MOSAiC:The Multidisciplinary drifting Observatory for the Study of Arctic Climate
The Multidisciplinary drifting Observatory for the Study of Arctic Climate (MOSAiC) initiative was a major international programme motivated by the rapid changes in Arctic climate observed over the last few decades. This is driven by an accelerated rise in the mean temperature of the Arctic; which is warming at 2-3 times the mean global rate. The most visible change is the dramatic reduction in sea ice extent, particularly of the summer minimum, which is decreasing at a rate of 13% per decade.
These rapid changes are the result of a combination of feedback processes - the best known is the ice albedo feedback, whereby the loss of ice exposes the land or sea surface beneath, lowering the area mean albedo and allowing more solar radiation to be absorbed, which warms the surface and enhances ice melt. Other feedbacks relate to the vertical profiles of atmospheric temperature and humidity, cloud properties, and large-scale atmospheric circulation.

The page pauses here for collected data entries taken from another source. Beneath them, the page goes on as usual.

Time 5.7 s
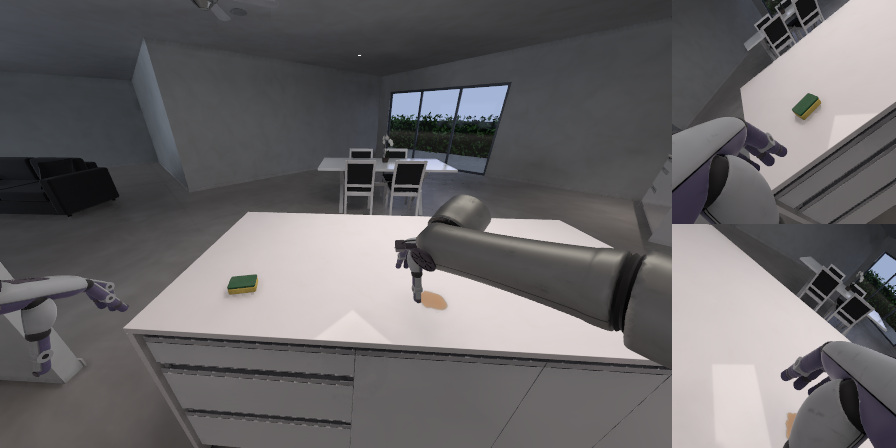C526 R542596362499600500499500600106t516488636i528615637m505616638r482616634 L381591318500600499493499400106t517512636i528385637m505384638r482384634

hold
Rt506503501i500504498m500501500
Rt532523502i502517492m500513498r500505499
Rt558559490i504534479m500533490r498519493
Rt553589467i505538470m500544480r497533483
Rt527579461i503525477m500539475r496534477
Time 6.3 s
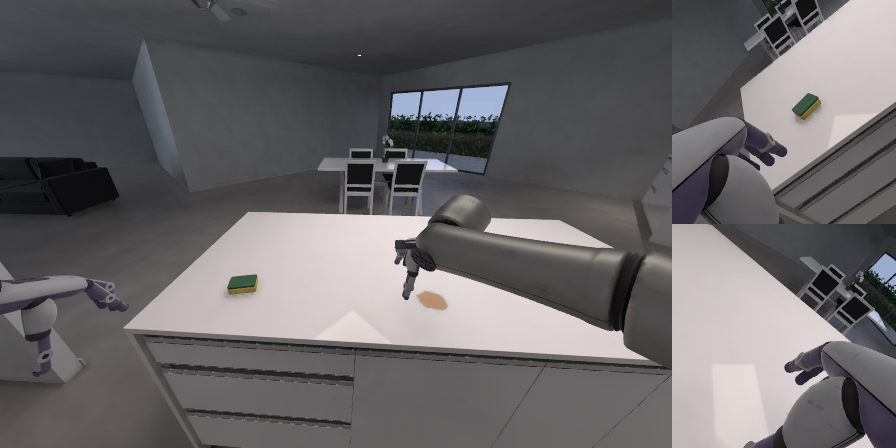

While climate models also show enhanced warming in the Arctic, they do not reproduce many of the observed details of the change; for example they do not reproduce the very rapid decline in the summer sea ice minimum observed over the last 10 years, and there are big differences between models. This has a significant impact on our ability to predict the future state of climate system. Poor model performance results from multiple leading-order deficiencies in their representation of physical processes in the Arctic system. MOSAiC aims to address these through a large-scale coordinated approach, making simultaneous measurements of the many interdependent processes relevant to climate over a full calendar year. This approach is necessary because of the strong linkages and feedbacks between different parts of the Arctic climate system and the strong seasonality in many processes.

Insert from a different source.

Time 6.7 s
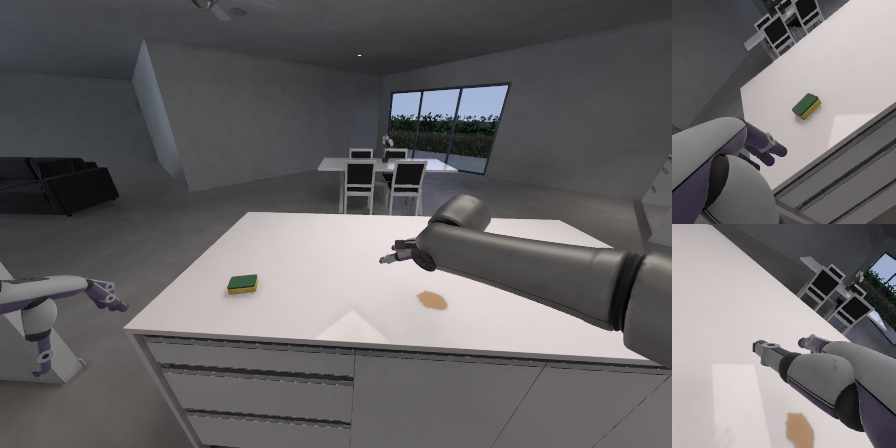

The MOSAiC Boundary layer is a Natural Environment Research Council (NERC, grant: NE/S002472/1) funded contribution to this international project focused on measurements of atmospheric boundary layer dynamics and turbulent structure. This observational campaign took place on, and around, the icebreaker Polarstern, which was frozen in at the edge of the pack ice at the end of the summer melt. This provided ready access to both multi-year ice within the pack and to freshly forming ice just outside it. Measurements were made of all components of the surface energy budget on both the upper and lower sides of the ice, along with ice thickness, temperature, physical properties, topography, and deformation over time. The processes controlling the energy budget, including synoptic-scale forcing, cloud properties, turbulent mixing, and the interactions between them, will be studied in detail.